Ces plates-formes de glace du nord du Groenland ont perdu 35 % de leur volume total depuis 1978, selon une étude publiée dans Nature Communications.
Cela représente une perte d’environ 400 milliards de tonnes de glace flottante, qui agissait comme un bouchon dans un navire, empêchant les glaciers de se jeter dans la mer et accélérant l’élévation du niveau de la mer. Il ne reste désormais plus que cinq grandes plates-formes s’étendant de ses fjords à la mer du Groenland et à l’océan Arctique. Il s’agit notamment de trois glaciers principaux : les glaciers Petermann, Ryder et Nioghalvfjerdsbrae (souvent appelés 79 Nord en raison de leur situation en latitude), dont les glaciers respectifs pourraient à terme être responsables de plus d’un mètre d’élévation du niveau de la mer s’ils venaient à fondre complètement.
« Ce sont les dernières plates-formes de glace restantes sur la calotte glaciaire », a déclaré Romain Millan, auteur principal de l’étude dans Nature Communications et scientifique à l’Université de Grenoble Alpes en France. « Tout le monde s’est effondré ou s’est retiré. »
TOUT POURRAIT ÊTRE PIRE
Dans l’ensemble, la fonte des glaces au Groenland entre 2006 et 2018 a causé environ 17 % de l’élévation du niveau de la mer observée dans le monde. Cependant, les choses pourraient empirer à partir de là.

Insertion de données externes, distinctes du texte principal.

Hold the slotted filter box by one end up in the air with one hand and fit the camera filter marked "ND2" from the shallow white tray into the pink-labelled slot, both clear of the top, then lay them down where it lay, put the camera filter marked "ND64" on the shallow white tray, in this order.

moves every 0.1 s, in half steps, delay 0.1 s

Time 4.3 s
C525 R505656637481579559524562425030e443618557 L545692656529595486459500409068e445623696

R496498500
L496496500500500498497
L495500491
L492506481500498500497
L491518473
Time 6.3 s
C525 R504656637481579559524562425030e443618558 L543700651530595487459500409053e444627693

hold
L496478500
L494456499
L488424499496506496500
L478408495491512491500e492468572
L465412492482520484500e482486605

Si les cinq plates-formes de glace restantes du Groenland devaient se briser, cela entraînerait non seulement une élévation beaucoup plus rapide du niveau de la mer, mais seul l’hémisphère sud conserverait encore des plates-formes de glace importantes. Dans tout l’Antarctique, de nombreux glaciers présentent encore de vastes zones flottantes qui peuvent avoir la taille de villes ou même d’États et, dans certains cas, même de pays.
Alors que la planète possède actuellement d’énormes calottes glaciaires dans les deux hémisphères, les dernières nouvelles, publiées au cours d’une année de chaleur mondiale record, soulignent encore que la calotte glaciaire du Groenland a été gravement touchée par le réchauffement de la planète, avec des conséquences potentiellement graves pour l’avenir.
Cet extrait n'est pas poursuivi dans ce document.